Wetzel and Lodder prepared several articles about the Brookhaven experimental work.
The University of Kentucky research group patented an optical catheter the Food and Drug Administration approved for clinical use in April 2008, the InfraReDx LipiScan NIR Catheter Imaging System. The intravascular near-infrared catheter and spectrometer is in use at six U.S. clinical facilities so far.
David Wetzel also presented a talk about the project in October 2008 at a medical spectroscopy meeting in Brazil, "Shedding light on disease: Optical diagnosis for the new millennium." In addition, the paper "Imminent cardiac risk assessment via optical intravascular biochemical analysis," by Wetzel, Wetzel, Wetzel and Lodder appeared April 9 in The Analyst, a publication of the British Royal Society of Chemistry.
"We are an unusual team with a unique perspective on heart disease," David Wetzel said. “By presenting at that particular conference, I think we're helping bridge a communication gap, so to speak, between biomedical spectral analysts and clinicians."

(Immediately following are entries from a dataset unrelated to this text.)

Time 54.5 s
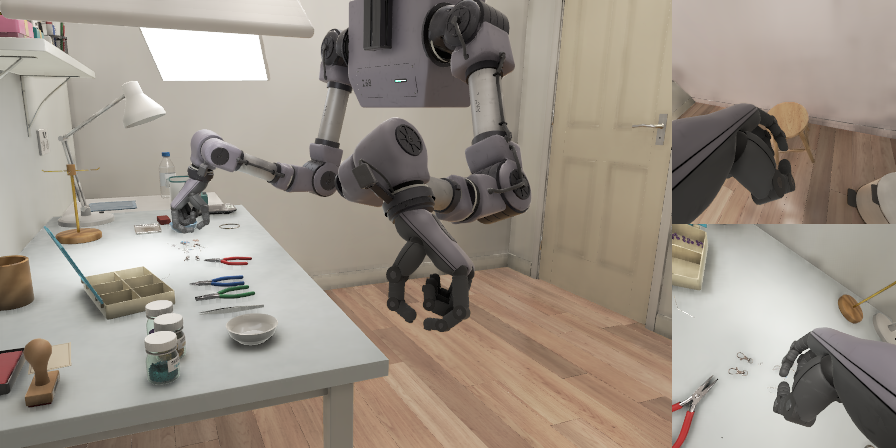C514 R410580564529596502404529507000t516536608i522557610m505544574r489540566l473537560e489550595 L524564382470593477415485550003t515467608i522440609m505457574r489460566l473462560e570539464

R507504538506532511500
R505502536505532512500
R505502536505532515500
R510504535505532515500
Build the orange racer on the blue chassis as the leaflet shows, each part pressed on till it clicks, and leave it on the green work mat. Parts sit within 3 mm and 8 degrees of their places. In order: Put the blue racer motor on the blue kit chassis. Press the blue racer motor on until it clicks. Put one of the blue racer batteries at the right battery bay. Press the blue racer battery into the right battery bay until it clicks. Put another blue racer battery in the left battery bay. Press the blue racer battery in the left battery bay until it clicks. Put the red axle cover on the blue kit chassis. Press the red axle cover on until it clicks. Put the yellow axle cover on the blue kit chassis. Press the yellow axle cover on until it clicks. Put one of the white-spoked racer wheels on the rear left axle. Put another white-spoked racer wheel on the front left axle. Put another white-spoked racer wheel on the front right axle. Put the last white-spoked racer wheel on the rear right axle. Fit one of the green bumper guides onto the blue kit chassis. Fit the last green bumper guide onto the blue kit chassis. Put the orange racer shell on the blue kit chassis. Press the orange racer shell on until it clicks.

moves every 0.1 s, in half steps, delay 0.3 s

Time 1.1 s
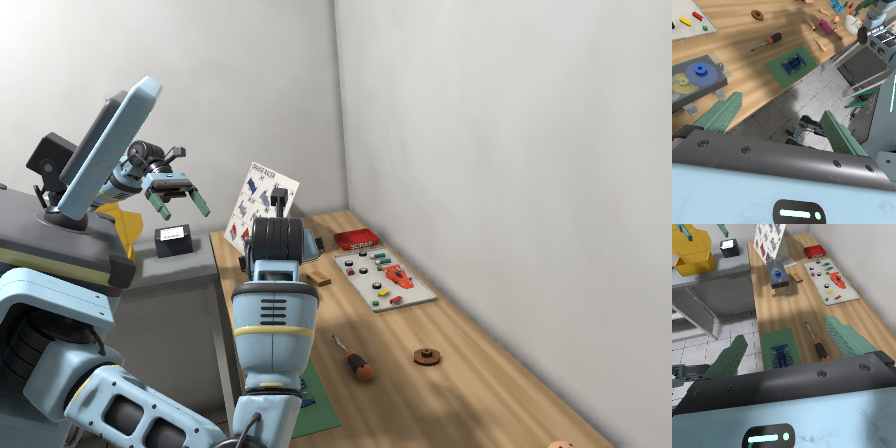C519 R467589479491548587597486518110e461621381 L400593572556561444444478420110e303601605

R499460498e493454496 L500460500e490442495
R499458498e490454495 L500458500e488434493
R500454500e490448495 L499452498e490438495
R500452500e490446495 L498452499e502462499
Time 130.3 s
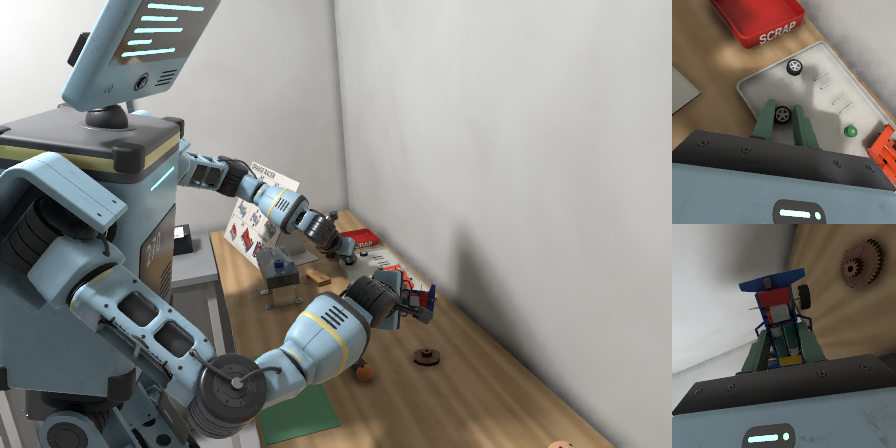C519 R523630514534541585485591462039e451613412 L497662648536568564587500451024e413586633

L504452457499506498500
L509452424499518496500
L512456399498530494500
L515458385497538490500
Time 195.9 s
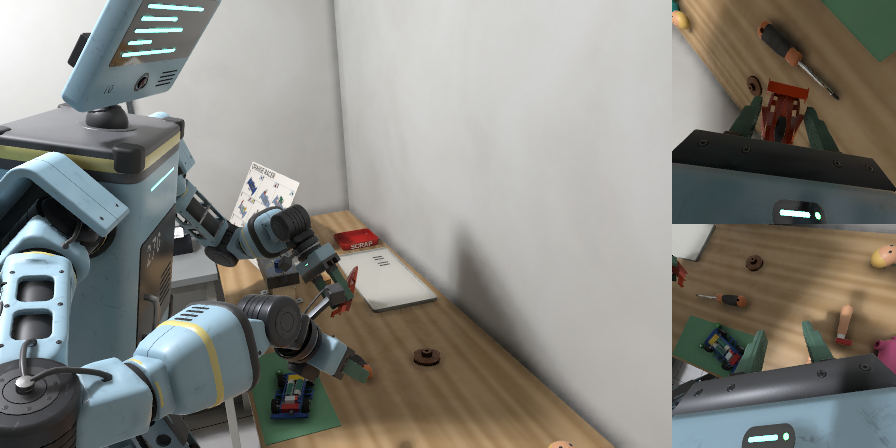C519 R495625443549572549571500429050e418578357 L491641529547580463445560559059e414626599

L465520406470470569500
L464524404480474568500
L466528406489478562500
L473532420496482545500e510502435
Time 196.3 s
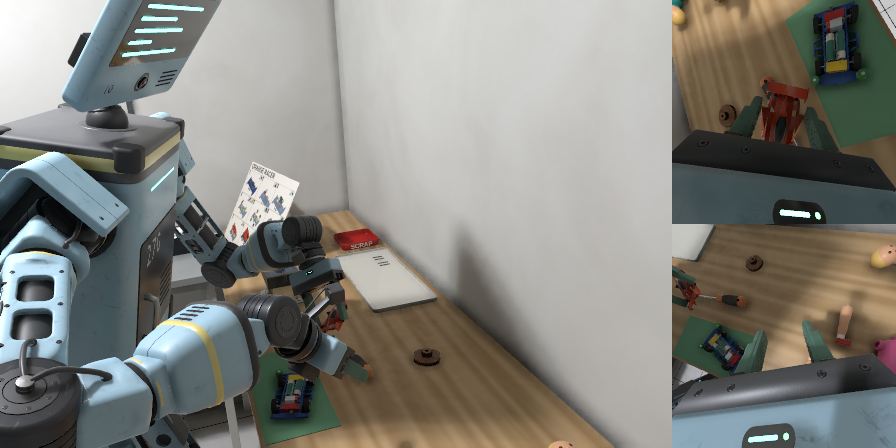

As medical practitioners, Mark Wetzel and Louis Wetzel contributed case studies of their heart patients. Mark Wetzel specializes in preventive cardiology and performs echocardiography. In the Kansas City area and the Midwest, Louis Wetzel pioneered the use of Cardiac CTA or Computed Tomography Angiogram, a noninvasive method to see disease in the heart arteries.
"Our contribution from the synchrotron work at Brookhaven National Lab was evaluating mouse heart tissue and human heart tissue samples using mid-infrared and near-infrared in order to prove the concept -- that spectral analysis can characterize and distinguish between stable and unstable kinds of plaque," David Wetzel said.
The collaborators said that chemical analysis of plaque is now a reality. They also said that in theory, having this add-on device offers great promise to improve the treatment of coronary atherosclerosis. But when and how it is best used, and whether its use has long-term benefit are yet to be determined.